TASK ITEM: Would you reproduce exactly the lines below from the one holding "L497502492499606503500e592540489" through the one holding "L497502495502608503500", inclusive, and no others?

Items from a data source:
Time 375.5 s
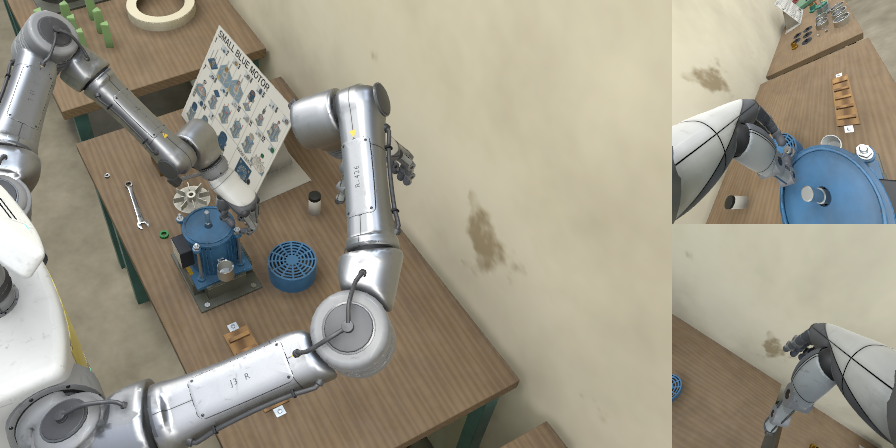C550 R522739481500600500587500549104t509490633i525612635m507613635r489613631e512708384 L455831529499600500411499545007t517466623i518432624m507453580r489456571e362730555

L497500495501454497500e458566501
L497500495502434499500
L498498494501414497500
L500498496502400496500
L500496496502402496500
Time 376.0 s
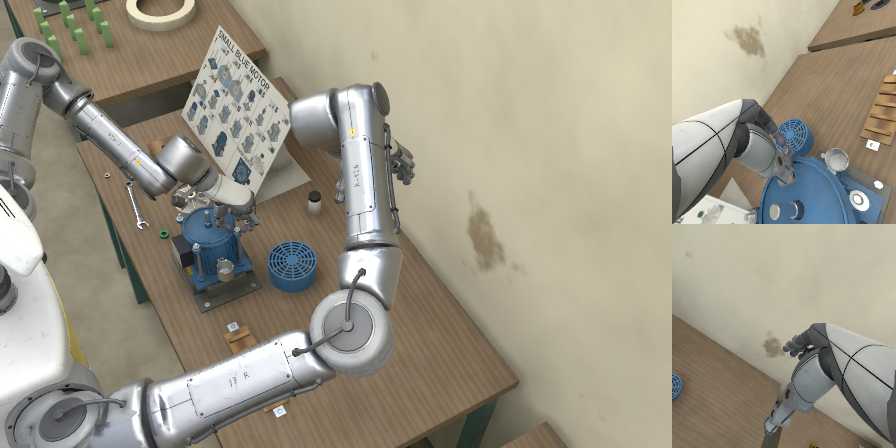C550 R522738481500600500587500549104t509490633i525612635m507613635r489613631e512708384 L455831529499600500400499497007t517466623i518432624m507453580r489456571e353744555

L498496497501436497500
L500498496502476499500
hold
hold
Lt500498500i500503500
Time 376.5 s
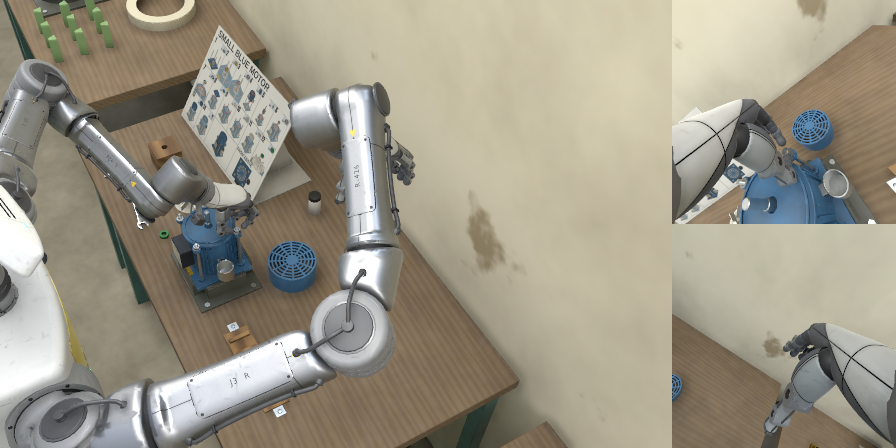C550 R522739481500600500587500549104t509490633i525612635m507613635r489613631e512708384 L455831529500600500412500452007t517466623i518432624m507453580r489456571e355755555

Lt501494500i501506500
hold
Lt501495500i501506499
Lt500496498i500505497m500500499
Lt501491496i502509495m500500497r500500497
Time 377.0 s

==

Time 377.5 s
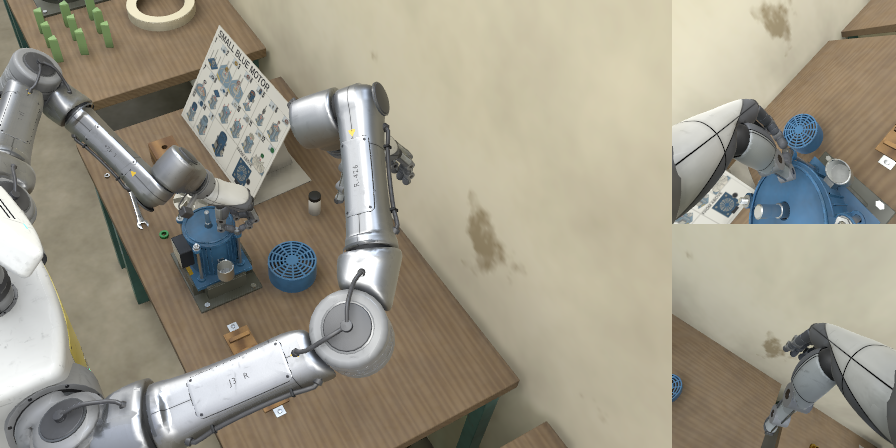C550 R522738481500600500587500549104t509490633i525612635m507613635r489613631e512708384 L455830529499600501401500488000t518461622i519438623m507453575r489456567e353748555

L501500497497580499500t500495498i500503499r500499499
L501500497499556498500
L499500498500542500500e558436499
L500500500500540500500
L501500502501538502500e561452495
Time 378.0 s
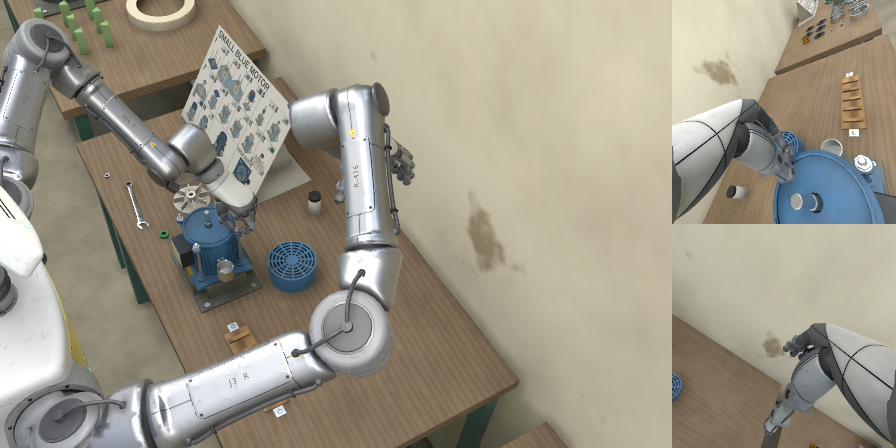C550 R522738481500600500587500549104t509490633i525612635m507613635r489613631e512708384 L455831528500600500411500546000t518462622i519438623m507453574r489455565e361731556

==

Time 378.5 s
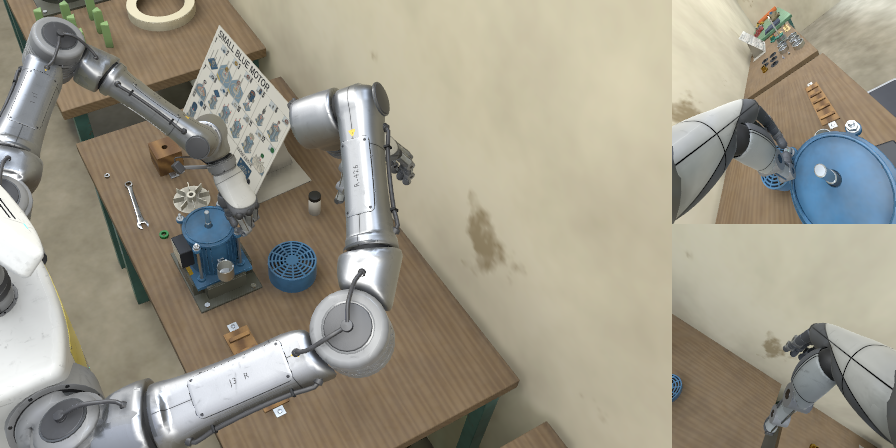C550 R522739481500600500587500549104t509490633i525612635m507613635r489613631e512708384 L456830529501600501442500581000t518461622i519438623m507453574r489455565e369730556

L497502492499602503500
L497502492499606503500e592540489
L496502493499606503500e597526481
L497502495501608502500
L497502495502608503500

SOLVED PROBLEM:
L497502492499606503500e592540489
L496502493499606503500e597526481
L497502495501608502500
L497502495502608503500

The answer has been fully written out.